I keep returning to Anne Lindbergh’s Gift from the Sea as the passages I underlined years ago are popping out to emphasize the simplicity I am seeking these days and connecting to other things – the art class – long past. One of the quotes I underlined:
“For it is only framed in space that beauty blooms. Only in space are events and objects and people unique and significant – and therefore beautiful. A tree has significance if one sees it against the empty face of sky. A note in music gains significance from the silences on either side. A candle flowers in the space of night. Even small and casual things take on significance if they are washed in space, like a few autumn grasses in one corner of an Oriental painting, the rest of the page bare.”
She goes on to say, “My life, I begin to realize, lacks this quality of significance and therefore of beauty, because there is so little empty space. The space is scribbled on; the time has been filled.”

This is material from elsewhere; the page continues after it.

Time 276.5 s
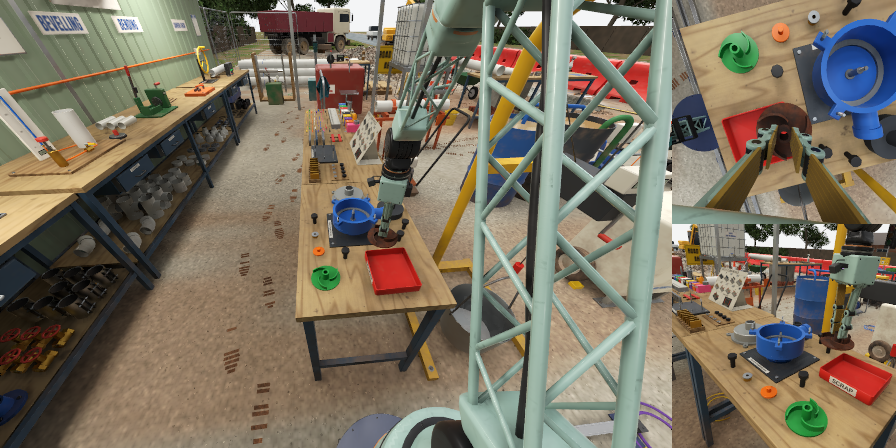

I am again struck by the significance of these words, written in 1955, to the world today. How is it that we can find significance with so little empty space in our lives? I long for the pause between the notes, yet I feel pressed to fill every pause with something that “needs to be done”. I file, I write, I call, I post, I tweet, I read but seldom pause to sit in silence and allow the empty space around me to create significance, beauty.

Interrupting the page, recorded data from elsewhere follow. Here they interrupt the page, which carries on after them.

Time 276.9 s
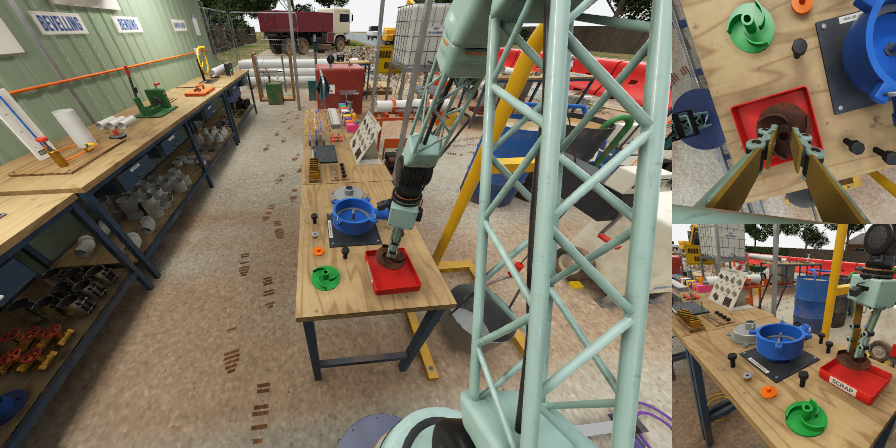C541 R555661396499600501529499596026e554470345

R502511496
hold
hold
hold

As I look for ways to create more empty space in my life in order to reflect I offer up a few examples of the use of empty space in art and music.

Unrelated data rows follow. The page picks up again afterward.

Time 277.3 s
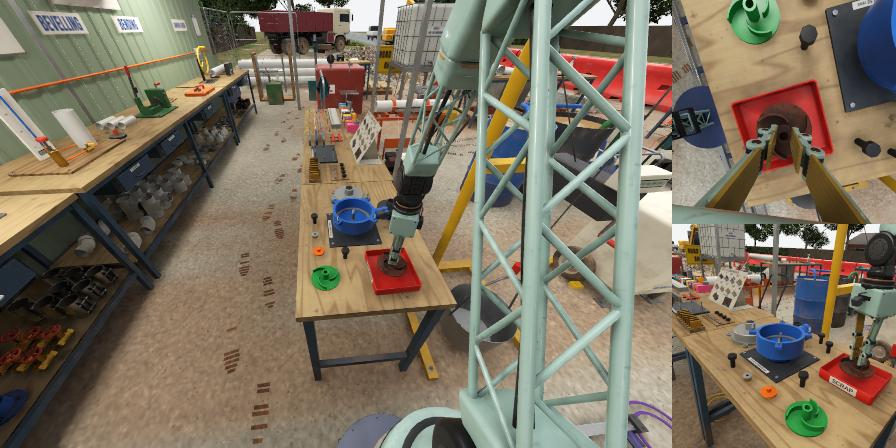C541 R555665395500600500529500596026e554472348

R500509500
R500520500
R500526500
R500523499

My daughter Lindsay’s photography site has two good examples on her opening page at
http://www.lightchaser-photography.com/
As well as numerous other examples in her landscape and travel photographs. Another friend and photographer, Jeff Rennicke, has some great examples as well. Here is one from our trip to Africa.
This M.C. Escher Gallery has some excellent examples
http://www.worldofescher.com/gallery/
On the music side listen to the space between notes used by Jack Johnson and James Blunt. They both use silence or a pause where it’s not typically expected. You will often find this as well in classical music. Some examples I really like are Mahler’s Resurrection and Barber’s Adagio for Strings:
Maybe tonight would be a good not for some empty space. Sit on the back porch, listen to the Mahler symphony and gaze up into the dark night sky and ponder, just for a moment, the beauty of the space between us. Just you and the space between the note, the space between the stars and the space between you and infinity. How’s that for evening of adventure?